Why Nostr? What is Njump?
2023-06-07 23:12:49
in reply to

jk_14 at op.pl [ARCHIVE] on Nostr: 📅 Original date posted:2022-08-18 📝 Original message:Fortunately halving in ...

📅 Original date posted:2022-08-18
📝 Original message:Fortunately halving in 2020 will be non destructive because it looks like we will have higher difficulty in 2024 than in 2020.

Let's assume the worst case scenario: after halving in 2024, we have regression of difficulty in 2028. Annual inflation rate in 2028 is 0.81%. Removal of halvings in this year means that in year 2100 (72 years later) we will have 0.51% annual inflation rate, still. And that is Monero concept in fact: constant annual supply, thus very slowly decreasing of inflation.

Yes, you are right. Better that that - would be to wait for bitcoin ecosystem to show us what is the equilibrium/saturation level at globe scale - I hope it will be several years later and "the annual inflation to keep" - will be 0.40% in 2032 or even 0.20% only in 2036.

And then instead of halving every 210k blocks - just to adjust the block reward (i.e. slightly increase). To keep the annual inflation rate constant. Constant forever. On most proper level - because determined empirically. I didn't propose it, because of certain, immediate backlash :)

And for the same reason, as an answer how much security we need. Empirically reached security level is - the most accurate one. In military terminology: the protection of already conquered land. Regression is sign of weakness and we probably don't want to see it in Bitcoin.

Anyway, keeping Bitcoin in the middle of ultra-obvious Edge Case, with pathological Friedman's "free lunches" for stakeholders, due to this overtaxing (punish) people which are simply want to use Bitcoin, additionally with pure form of Prisoner's Dilemma here, and with Trust to "large" stakeholders, while almost every of them will convince himself he is not really a large one and "let Microstrategy run Antminers" (and burn money)

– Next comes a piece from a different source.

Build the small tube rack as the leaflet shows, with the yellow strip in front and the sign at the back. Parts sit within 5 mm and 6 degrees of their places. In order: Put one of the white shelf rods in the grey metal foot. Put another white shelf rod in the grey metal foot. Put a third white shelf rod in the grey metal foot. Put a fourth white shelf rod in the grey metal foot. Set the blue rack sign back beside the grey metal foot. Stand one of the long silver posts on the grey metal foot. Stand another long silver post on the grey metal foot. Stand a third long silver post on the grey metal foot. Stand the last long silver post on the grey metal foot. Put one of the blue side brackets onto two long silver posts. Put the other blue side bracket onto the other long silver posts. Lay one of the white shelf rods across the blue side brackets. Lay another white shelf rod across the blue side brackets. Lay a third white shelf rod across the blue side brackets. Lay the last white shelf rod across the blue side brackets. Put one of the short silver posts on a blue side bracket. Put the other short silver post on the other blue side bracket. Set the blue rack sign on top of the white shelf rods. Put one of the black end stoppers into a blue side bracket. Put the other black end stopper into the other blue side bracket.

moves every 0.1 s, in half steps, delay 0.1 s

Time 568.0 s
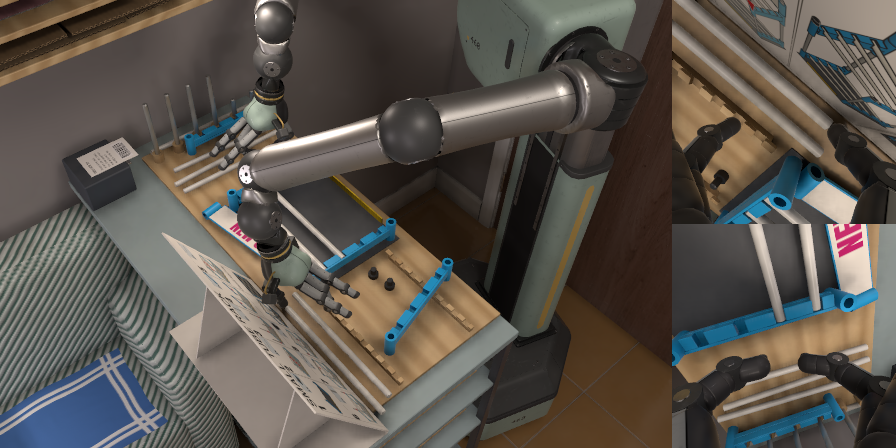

- and all above only because we are too greed to pay miners as low as only few tenths of a percent per year for their real service as keeping network secure, pay in most honest way, because with no exceptions and proportionally to holdings - and instead of it we rather prefer to take the high risk of spiral of death - is madness.


Pure madness. This is what almost 50y old cynic may assure you.

Regards
Jaroslaw




W dniu 2022-08-18 17:44:29 użytkownik Billy Tetrud <billy.tetrud at gmail.com> napisał:
While constant tail emission does in fact converge to 0 inflation over time (which bitcoin's halvings do as well mind you), tail emission does *not* solve the potential problem of mining rewards, it only delays it. A tail emission of 200,000 btc/year (~1% of the current supply) would be equivalent to halvings every ~50 years rather than every 4 years. Were we to implement this kind of thing right after the last non-" destructive" halving, it would buy us 46 years of extra time. Nothing more, nothing less.

While its mildly interesting to know that tail emission converges to a stable point, while no inflation implies monetary deflation at the rate of loss, this feels very likely to be an insignificant problem. I think 1% loss rate per year is an absurdly high estimate these days, and the loss rate is likely to decrease as methods of storing bitcoin mature. Imagine bitcoin was worth $1 trillion (not so hard, since it was not too long ago), then try imagining people losing $10 billion of bitcoin every year. Highly unlikely IMO. A rate of loss of 0.01%/year might be more realistic for a near-future mature bitcoin. That's not going to be enough to make a significant difference even over 100s of years. 

If we actually wanted to solve the potential problem of not-enough-fees to upkeep mining security, there are less temporary ways to solve that. For example, if fees end up not being able to support sufficient mining, we could add emission based on a constant fraction of fees in the block. For example, every block could emit new bitcoin amounting to 10% of the fees collected in that block. This would tie coinbase rewards to the real world (since the fee market is tied to the real economy) and ensure higher block revenue indefinitely - ie not just for another 50 years. 

But its also worth saying that blockchain security (which mining revenue correlates with) does *not* need to increase indefinitely. There is some amount of security (and therefore some amount of mining revenue) that is sufficient, beyond which additional security is simply unnecessary, unwarranted, and wasteful (you wouldn't buy a $1000 safe to store $1000 of valuables). Do we, as the bitcoin community, have some good idea how much security we need? Do we have some idea how costly a 51% attack must be where we can be comfortable it will never happen? I'm curious to hear what people think about that. Because without having some kind of estimates of what "enough security" is, there's absolutely no way of evaluating whether or not its likely that bitcoin fees alone will be able to sustain enough security.